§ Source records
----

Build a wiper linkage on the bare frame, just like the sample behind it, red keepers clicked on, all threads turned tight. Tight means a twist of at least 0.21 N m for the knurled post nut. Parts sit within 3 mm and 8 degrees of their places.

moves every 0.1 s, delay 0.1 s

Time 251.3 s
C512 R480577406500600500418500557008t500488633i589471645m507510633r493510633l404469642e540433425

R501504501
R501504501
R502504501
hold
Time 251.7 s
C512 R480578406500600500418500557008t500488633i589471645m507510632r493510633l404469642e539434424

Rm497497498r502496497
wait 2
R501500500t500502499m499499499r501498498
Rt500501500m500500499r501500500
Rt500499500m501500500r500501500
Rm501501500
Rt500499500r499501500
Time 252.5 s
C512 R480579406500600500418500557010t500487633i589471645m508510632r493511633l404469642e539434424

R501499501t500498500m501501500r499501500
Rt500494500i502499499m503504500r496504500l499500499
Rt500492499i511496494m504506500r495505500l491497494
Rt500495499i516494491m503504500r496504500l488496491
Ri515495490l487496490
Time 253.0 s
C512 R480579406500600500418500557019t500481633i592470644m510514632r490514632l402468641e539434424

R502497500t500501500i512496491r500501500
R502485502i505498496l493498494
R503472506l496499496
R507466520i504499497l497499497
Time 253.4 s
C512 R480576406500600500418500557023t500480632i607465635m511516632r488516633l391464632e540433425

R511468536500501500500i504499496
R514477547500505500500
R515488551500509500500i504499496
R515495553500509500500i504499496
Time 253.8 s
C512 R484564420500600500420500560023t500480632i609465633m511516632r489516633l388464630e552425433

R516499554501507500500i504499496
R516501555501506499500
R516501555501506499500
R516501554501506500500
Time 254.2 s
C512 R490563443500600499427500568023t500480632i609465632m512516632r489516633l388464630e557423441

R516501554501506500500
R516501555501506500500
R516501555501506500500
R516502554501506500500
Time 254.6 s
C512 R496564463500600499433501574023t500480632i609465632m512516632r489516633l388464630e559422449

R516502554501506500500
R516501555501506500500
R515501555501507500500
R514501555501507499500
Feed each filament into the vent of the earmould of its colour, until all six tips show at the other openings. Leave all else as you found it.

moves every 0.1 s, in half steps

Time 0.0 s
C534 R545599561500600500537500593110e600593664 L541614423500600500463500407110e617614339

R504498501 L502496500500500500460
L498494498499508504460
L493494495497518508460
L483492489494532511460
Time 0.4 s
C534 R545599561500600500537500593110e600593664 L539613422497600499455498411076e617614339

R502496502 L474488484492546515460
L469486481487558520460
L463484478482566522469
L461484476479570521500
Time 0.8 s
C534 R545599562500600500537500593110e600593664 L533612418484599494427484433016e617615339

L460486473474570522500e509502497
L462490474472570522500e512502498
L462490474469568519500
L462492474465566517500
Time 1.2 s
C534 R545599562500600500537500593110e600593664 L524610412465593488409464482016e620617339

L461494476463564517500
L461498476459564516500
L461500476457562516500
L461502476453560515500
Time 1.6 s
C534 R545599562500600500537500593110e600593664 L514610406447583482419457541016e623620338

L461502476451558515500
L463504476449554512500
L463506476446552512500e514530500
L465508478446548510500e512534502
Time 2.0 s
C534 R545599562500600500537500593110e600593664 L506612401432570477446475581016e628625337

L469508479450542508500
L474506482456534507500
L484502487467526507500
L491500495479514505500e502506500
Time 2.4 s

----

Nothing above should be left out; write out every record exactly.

Build a wiper linkage on the bare frame, just like the sample behind it, red keepers clicked on, all threads turned tight. Tight means a twist of at least 0.21 N m for the knurled post nut. Parts sit within 3 mm and 8 degrees of their places.

moves every 0.1 s, delay 0.1 s

Time 251.3 s
C512 R480577406500600500418500557008t500488633i589471645m507510633r493510633l404469642e540433425

R501504501
R501504501
R502504501
hold
Time 251.7 s
C512 R480578406500600500418500557008t500488633i589471645m507510632r493510633l404469642e539434424

Rm497497498r502496497
wait 2
R501500500t500502499m499499499r501498498
Rt500501500m500500499r501500500
Rt500499500m501500500r500501500
Rm501501500
Rt500499500r499501500
Time 252.5 s
C512 R480579406500600500418500557010t500487633i589471645m508510632r493511633l404469642e539434424

R501499501t500498500m501501500r499501500
Rt500494500i502499499m503504500r496504500l499500499
Rt500492499i511496494m504506500r495505500l491497494
Rt500495499i516494491m503504500r496504500l488496491
Ri515495490l487496490
Time 253.0 s
C512 R480579406500600500418500557019t500481633i592470644m510514632r490514632l402468641e539434424

R502497500t500501500i512496491r500501500
R502485502i505498496l493498494
R503472506l496499496
R507466520i504499497l497499497
Time 253.4 s
C512 R480576406500600500418500557023t500480632i607465635m511516632r488516633l391464632e540433425

R511468536500501500500i504499496
R514477547500505500500
R515488551500509500500i504499496
R515495553500509500500i504499496
Time 253.8 s
C512 R484564420500600500420500560023t500480632i609465633m511516632r489516633l388464630e552425433

R516499554501507500500i504499496
R516501555501506499500
R516501555501506499500
R516501554501506500500
Time 254.2 s
C512 R490563443500600499427500568023t500480632i609465632m512516632r489516633l388464630e557423441

R516501554501506500500
R516501555501506500500
R516501555501506500500
R516502554501506500500
Time 254.6 s
C512 R496564463500600499433501574023t500480632i609465632m512516632r489516633l388464630e559422449

R516502554501506500500
R516501555501506500500
R515501555501507500500
R514501555501507499500
Feed each filament into the vent of the earmould of its colour, until all six tips show at the other openings. Leave all else as you found it.

moves every 0.1 s, in half steps

Time 0.0 s
C534 R545599561500600500537500593110e600593664 L541614423500600500463500407110e617614339

R504498501 L502496500500500500460
L498494498499508504460
L493494495497518508460
L483492489494532511460
Time 0.4 s
C534 R545599561500600500537500593110e600593664 L539613422497600499455498411076e617614339

R502496502 L474488484492546515460
L469486481487558520460
L463484478482566522469
L461484476479570521500
Time 0.8 s
C534 R545599562500600500537500593110e600593664 L533612418484599494427484433016e617615339

L460486473474570522500e509502497
L462490474472570522500e512502498
L462490474469568519500
L462492474465566517500
Time 1.2 s
C534 R545599562500600500537500593110e600593664 L524610412465593488409464482016e620617339

L461494476463564517500
L461498476459564516500
L461500476457562516500
L461502476453560515500
Time 1.6 s
C534 R545599562500600500537500593110e600593664 L514610406447583482419457541016e623620338

L461502476451558515500
L463504476449554512500
L463506476446552512500e514530500
L465508478446548510500e512534502
Time 2.0 s
C534 R545599562500600500537500593110e600593664 L506612401432570477446475581016e628625337

L469508479450542508500
L474506482456534507500
L484502487467526507500
L491500495479514505500e502506500
Time 2.4 s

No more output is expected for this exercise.